In the Court's view, the Department inspected SeaWeed's premises, orally communicated a position of the legality of their logo, and threatened to use its statutory power to impose an administrative hold pending a possible enforcement action. SeaWeed and SeaSmoke, committed to their logo but understandably reticent to have 90% of their inventory placed under an administrative hold until the matter was resolved, proposed a compromise that would allow them to keep operating. The Department agreed to the proposal and never issued the hold. At no point, however, was the matter resolved. The agency was still working on its enforcement action, which it announced with the notices of administrative action issued December 15. Thus, the agency action is still in its infancy, and this court has no jurisdiction.
The Court does not wish to minimize the difficulty faced by the SeaWeed entities in this matter. The market for legal adult use marijuana is in its infancy and there is always a certain degree of friction between agencies and the markets they regulate as they struggle to work out appropriate interpretations to the statutes and rules that structure such markets. Businesses facing possible agency action under these circumstances are faced with significant uncertainty and may have to make difficult decisions about how proceed until these contested issues are resolved. However, these issues must be allowed to work their way through the administrative process until appeals are filed. The reasons for that should be obvious, given the scarce record in this case.
The appropriate forum for this dispute at this stage is the administrative appeals process. The factual record is still being developed. Should the petitioners find themselves unsatisfied with the administrative process after they have exhausted all of their appeals, then they will be entitled to appeal the matter to the Superior Court pursuant to MR. Civ. P. 80 C. A court will then be able to review the developed record and decide their appeal on the merits. At this stage, however, the first count must be dismissed for lack of subject matter jurisdiction, The other counts also fail. Count 3, the claim under 42 U.S.C. § 1983, fails because Petitioners have not exhausted their administrative remedies and because other means of redress are available.
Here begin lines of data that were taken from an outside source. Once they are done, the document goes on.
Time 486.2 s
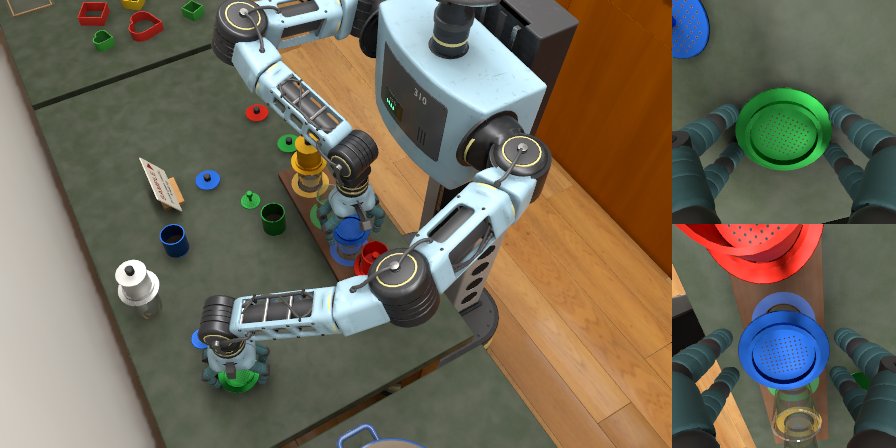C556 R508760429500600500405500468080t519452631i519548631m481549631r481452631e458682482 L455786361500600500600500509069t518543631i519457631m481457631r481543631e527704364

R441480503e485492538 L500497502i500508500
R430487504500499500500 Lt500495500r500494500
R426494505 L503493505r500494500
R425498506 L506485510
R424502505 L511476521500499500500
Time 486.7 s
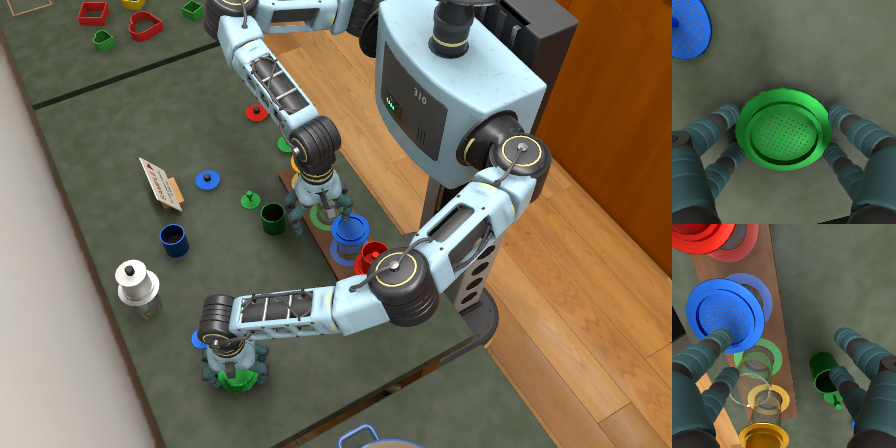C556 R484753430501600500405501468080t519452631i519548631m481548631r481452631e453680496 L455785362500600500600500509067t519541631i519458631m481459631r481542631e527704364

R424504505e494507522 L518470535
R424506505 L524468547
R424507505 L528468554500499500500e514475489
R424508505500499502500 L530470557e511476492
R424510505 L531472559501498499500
Antler's Inn & Rest., LLC v. Dep't of Pub. Safety, 2012 ME 143, ¶¶ 14-15, 60A.3d 1248, Count 4 fails, even if the court construes it as an independent claim for equitable estoppel, because Petitioners failed to allege any misrepresentations made by the Department. See State v, Brown, 2014 ME 79, ¶14, 95 A.3d 82. Petitioners admit they were aware that the Department did not approve of their logo, they simply lacked an explanation for the reasoning behind the Department's disapproval. Count 5 fails, as it merely asks the court for injunctive relief without stating any legal basis for granting it. Finally Count 2 fails, as the Declaratory Judgment Act does not provide a cause of action or jurisdiction where it does not independently exist and all other counts are dismissed, The entry is
Respondent Maine Department of Administrative and Financial Services, Office of Marijuana Policy's Motion to Dismiss is GRAFTED.
The Motion to Specify Future Course of Proceedings and the Motion to Stay Enforcement are deemed MOOT, The Clerk is directed to enter this order into the docket by reference pursuant to M.R.CivP. 79(a).